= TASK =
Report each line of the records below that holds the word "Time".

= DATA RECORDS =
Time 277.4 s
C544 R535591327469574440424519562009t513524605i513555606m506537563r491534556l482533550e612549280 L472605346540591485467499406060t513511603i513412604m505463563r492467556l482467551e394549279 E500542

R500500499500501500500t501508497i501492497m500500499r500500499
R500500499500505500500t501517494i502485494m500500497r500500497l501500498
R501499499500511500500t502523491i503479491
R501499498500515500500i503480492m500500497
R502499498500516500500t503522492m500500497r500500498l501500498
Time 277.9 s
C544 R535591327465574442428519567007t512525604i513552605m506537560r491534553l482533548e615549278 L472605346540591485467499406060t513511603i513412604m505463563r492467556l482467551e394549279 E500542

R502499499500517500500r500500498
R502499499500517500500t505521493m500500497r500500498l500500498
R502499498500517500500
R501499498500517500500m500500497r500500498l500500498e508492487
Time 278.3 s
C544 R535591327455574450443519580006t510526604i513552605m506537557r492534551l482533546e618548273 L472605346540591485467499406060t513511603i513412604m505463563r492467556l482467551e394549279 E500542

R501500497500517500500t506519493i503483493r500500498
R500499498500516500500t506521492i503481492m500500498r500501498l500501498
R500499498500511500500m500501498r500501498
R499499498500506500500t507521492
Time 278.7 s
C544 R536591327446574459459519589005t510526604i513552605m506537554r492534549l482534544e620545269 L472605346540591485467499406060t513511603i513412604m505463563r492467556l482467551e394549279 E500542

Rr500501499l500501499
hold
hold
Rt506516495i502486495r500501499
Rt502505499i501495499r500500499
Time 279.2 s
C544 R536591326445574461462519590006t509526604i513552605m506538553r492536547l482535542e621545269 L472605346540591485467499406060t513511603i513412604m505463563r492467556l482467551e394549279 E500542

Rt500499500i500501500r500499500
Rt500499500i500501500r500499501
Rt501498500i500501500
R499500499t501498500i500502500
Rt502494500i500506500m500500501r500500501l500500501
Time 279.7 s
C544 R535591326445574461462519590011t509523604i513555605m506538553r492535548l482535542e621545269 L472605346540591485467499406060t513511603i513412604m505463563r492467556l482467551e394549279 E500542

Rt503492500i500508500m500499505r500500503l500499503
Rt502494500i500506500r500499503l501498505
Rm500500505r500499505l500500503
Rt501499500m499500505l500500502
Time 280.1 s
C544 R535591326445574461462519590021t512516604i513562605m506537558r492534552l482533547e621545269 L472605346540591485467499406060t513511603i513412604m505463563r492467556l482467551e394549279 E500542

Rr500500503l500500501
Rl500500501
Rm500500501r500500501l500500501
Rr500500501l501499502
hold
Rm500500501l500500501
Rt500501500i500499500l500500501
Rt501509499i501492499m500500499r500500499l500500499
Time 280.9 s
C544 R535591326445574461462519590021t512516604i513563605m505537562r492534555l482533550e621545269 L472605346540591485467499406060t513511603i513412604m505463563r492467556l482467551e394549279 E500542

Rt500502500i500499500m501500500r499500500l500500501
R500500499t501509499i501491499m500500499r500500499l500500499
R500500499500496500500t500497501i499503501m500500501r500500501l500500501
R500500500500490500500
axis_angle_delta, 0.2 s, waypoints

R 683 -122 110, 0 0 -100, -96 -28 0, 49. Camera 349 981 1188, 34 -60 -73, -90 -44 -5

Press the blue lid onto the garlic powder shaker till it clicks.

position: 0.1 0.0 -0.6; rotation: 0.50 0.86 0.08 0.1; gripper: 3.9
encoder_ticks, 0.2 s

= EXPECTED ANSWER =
Time 277.4 s
Time 277.9 s
Time 278.3 s
Time 278.7 s
Time 279.2 s
Time 279.7 s
Time 280.1 s
Time 280.9 s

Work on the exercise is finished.